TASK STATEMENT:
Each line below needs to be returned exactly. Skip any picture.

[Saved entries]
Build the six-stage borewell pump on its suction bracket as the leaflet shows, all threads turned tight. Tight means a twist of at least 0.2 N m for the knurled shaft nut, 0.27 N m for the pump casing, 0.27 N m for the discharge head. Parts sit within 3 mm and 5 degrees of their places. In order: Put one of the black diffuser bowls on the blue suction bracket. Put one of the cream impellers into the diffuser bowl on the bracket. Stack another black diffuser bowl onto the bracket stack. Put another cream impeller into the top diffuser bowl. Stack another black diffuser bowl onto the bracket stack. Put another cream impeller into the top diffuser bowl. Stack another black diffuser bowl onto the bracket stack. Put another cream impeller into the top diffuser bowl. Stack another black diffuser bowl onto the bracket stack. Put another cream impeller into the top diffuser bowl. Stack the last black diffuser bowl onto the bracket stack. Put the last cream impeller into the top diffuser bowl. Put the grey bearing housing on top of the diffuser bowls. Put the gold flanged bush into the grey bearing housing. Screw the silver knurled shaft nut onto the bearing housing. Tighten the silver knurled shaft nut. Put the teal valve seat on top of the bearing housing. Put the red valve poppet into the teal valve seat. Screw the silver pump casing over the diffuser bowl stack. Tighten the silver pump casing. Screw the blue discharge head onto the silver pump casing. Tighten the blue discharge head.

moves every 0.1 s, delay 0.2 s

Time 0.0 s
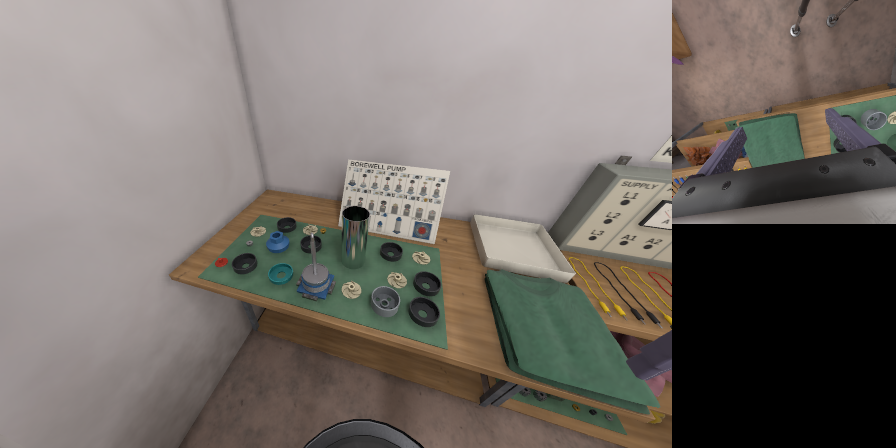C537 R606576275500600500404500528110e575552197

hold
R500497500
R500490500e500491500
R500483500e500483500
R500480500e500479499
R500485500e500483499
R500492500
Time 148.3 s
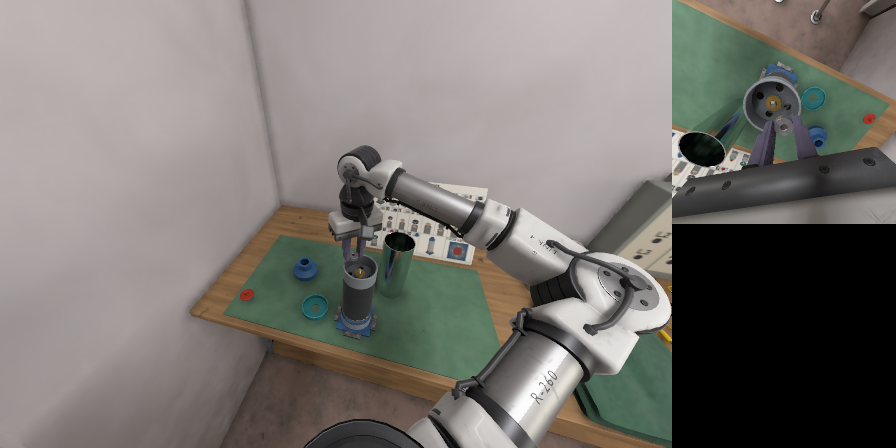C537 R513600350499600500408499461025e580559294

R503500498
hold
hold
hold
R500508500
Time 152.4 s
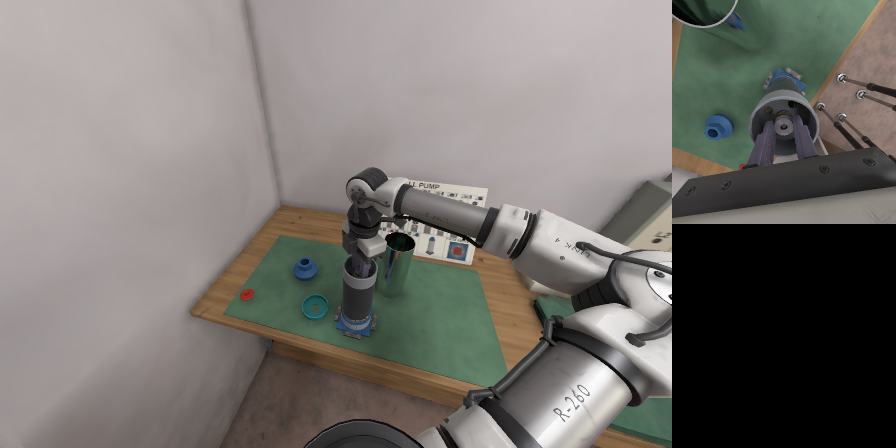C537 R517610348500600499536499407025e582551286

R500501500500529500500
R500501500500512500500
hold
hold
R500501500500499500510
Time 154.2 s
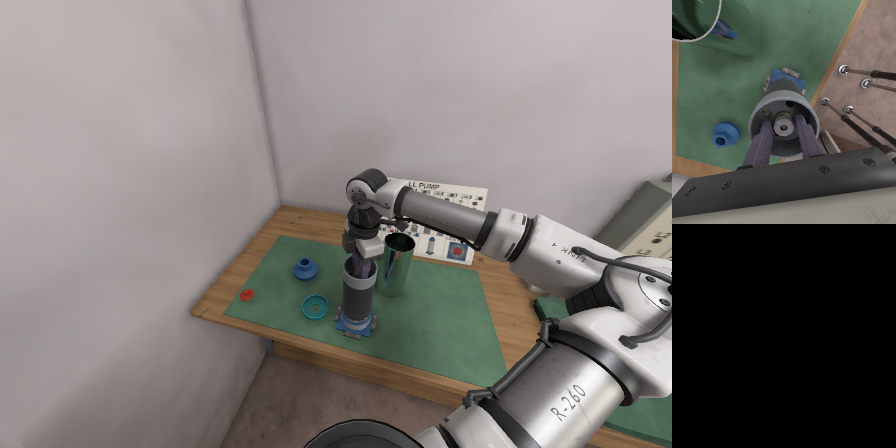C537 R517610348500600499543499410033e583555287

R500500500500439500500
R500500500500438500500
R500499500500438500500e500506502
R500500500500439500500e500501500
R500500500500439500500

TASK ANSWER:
Build the six-stage borewell pump on its suction bracket as the leaflet shows, all threads turned tight. Tight means a twist of at least 0.2 N m for the knurled shaft nut, 0.27 N m for the pump casing, 0.27 N m for the discharge head. Parts sit within 3 mm and 5 degrees of their places. In order: Put one of the black diffuser bowls on the blue suction bracket. Put one of the cream impellers into the diffuser bowl on the bracket. Stack another black diffuser bowl onto the bracket stack. Put another cream impeller into the top diffuser bowl. Stack another black diffuser bowl onto the bracket stack. Put another cream impeller into the top diffuser bowl. Stack another black diffuser bowl onto the bracket stack. Put another cream impeller into the top diffuser bowl. Stack another black diffuser bowl onto the bracket stack. Put another cream impeller into the top diffuser bowl. Stack the last black diffuser bowl onto the bracket stack. Put the last cream impeller into the top diffuser bowl. Put the grey bearing housing on top of the diffuser bowls. Put the gold flanged bush into the grey bearing housing. Screw the silver knurled shaft nut onto the bearing housing. Tighten the silver knurled shaft nut. Put the teal valve seat on top of the bearing housing. Put the red valve poppet into the teal valve seat. Screw the silver pump casing over the diffuser bowl stack. Tighten the silver pump casing. Screw the blue discharge head onto the silver pump casing. Tighten the blue discharge head.

moves every 0.1 s, delay 0.2 s

Time 0.0 s
C537 R606576275500600500404500528110e575552197

hold
R500497500
R500490500e500491500
R500483500e500483500
R500480500e500479499
R500485500e500483499
R500492500
Time 148.3 s
C537 R513600350499600500408499461025e580559294

R503500498
hold
hold
hold
R500508500
Time 152.4 s
C537 R517610348500600499536499407025e582551286

R500501500500529500500
R500501500500512500500
hold
hold
R500501500500499500510
Time 154.2 s
C537 R517610348500600499543499410033e583555287

R500500500500439500500
R500500500500438500500
R500499500500438500500e500506502
R500500500500439500500e500501500
R500500500500439500500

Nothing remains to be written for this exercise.